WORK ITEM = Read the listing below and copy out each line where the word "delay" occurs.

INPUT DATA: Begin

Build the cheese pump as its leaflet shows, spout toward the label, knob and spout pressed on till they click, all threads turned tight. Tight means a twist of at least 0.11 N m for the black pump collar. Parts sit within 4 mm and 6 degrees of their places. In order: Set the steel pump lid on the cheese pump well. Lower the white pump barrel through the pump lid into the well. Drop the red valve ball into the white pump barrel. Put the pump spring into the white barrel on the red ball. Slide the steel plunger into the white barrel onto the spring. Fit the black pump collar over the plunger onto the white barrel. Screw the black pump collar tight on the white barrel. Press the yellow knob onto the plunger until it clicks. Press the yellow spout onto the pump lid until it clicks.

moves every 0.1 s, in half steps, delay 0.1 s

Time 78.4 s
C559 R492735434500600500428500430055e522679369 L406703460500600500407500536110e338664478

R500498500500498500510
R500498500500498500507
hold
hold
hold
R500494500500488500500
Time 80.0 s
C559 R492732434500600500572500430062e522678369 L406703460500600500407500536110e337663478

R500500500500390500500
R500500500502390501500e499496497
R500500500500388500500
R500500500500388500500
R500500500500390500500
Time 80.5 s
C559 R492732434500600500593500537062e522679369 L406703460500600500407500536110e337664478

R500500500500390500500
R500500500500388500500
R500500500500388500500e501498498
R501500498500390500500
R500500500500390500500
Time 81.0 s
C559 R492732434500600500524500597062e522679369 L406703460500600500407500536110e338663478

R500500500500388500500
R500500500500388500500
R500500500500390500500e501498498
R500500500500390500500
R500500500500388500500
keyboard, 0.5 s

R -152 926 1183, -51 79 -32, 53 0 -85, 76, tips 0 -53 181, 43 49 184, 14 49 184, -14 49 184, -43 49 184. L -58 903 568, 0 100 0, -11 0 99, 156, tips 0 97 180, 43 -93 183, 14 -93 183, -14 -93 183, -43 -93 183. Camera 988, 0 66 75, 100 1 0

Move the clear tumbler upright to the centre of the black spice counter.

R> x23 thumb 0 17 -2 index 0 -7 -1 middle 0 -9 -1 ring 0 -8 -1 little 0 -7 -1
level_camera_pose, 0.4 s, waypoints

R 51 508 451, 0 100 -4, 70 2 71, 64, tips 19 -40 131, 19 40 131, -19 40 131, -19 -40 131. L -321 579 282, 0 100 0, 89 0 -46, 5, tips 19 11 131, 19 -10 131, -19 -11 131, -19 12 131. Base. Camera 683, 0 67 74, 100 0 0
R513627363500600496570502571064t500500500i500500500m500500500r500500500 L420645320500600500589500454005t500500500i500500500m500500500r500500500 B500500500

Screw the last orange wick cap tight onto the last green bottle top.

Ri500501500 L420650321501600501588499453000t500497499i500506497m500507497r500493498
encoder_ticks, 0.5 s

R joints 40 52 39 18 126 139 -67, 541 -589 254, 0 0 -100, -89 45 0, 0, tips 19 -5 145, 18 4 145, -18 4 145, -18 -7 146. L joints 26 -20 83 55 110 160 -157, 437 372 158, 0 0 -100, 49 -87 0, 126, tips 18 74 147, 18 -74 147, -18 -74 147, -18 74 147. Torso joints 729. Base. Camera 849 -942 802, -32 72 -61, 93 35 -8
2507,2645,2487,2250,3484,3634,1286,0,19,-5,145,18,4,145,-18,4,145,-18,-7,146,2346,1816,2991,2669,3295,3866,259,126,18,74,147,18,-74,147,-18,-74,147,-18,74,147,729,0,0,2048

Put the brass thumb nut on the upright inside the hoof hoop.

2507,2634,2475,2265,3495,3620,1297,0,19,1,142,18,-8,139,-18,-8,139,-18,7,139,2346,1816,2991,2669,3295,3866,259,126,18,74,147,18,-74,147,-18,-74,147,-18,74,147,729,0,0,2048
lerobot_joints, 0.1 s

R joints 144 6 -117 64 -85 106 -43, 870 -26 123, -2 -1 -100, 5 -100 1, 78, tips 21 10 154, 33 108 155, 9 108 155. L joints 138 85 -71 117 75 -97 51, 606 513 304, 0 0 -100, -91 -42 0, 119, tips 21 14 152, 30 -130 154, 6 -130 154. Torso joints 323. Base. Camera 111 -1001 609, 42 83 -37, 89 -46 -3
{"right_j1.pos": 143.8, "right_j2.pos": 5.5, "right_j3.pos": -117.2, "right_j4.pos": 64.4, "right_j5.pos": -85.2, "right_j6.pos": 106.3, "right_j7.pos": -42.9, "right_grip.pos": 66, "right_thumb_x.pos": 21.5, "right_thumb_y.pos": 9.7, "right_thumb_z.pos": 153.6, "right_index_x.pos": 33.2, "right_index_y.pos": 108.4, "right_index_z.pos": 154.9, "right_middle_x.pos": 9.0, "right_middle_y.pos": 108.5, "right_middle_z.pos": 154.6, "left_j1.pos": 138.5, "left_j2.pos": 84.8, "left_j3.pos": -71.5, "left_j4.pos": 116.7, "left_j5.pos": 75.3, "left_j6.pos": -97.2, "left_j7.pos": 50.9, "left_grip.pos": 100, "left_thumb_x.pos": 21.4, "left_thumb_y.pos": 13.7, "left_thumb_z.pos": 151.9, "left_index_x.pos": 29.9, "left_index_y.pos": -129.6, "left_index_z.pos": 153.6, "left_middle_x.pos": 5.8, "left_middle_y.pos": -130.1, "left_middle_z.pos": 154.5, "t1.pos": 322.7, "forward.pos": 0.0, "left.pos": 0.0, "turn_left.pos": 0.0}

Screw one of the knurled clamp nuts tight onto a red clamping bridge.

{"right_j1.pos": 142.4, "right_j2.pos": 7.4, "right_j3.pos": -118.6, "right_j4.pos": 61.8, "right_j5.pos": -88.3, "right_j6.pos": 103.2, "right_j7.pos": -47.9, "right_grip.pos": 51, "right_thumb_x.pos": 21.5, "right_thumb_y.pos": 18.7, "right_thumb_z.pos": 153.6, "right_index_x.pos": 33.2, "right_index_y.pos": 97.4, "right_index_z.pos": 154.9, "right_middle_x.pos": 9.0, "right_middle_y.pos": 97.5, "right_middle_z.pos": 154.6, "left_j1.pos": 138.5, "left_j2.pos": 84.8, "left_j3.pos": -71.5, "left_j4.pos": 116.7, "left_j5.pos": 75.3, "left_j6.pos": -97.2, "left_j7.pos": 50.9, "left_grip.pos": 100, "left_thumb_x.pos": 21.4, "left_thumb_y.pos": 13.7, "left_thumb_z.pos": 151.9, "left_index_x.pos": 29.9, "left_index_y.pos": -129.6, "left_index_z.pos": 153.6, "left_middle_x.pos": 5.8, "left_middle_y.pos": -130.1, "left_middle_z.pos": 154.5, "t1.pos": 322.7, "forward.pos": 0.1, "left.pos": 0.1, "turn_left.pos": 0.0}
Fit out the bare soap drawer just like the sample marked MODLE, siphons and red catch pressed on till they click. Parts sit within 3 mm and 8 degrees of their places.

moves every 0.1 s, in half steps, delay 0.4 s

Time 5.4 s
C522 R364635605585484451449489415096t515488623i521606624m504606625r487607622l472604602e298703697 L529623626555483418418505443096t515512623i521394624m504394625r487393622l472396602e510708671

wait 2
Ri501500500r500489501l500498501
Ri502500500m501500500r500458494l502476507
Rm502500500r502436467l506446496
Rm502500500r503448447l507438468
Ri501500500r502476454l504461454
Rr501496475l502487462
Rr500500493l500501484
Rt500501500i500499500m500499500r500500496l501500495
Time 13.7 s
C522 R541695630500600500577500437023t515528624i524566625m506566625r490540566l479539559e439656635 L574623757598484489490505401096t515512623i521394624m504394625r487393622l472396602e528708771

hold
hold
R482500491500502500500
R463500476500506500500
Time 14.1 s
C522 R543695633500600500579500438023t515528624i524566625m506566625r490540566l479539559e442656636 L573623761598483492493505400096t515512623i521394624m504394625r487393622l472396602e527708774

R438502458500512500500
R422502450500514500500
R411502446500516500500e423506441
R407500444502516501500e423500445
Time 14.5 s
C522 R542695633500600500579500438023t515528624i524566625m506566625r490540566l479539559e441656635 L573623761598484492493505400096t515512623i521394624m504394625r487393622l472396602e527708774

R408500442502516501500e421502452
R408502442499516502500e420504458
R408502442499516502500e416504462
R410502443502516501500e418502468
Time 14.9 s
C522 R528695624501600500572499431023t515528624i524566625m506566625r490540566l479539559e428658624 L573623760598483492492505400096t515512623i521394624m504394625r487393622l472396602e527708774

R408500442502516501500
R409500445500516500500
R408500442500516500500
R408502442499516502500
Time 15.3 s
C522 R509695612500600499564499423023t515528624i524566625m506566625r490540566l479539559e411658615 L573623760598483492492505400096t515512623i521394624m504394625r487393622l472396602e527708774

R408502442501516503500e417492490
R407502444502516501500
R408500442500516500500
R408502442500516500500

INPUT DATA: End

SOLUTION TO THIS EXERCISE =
moves every 0.1 s, in half steps, delay 0.1 s
moves every 0.1 s, in half steps, delay 0.4 s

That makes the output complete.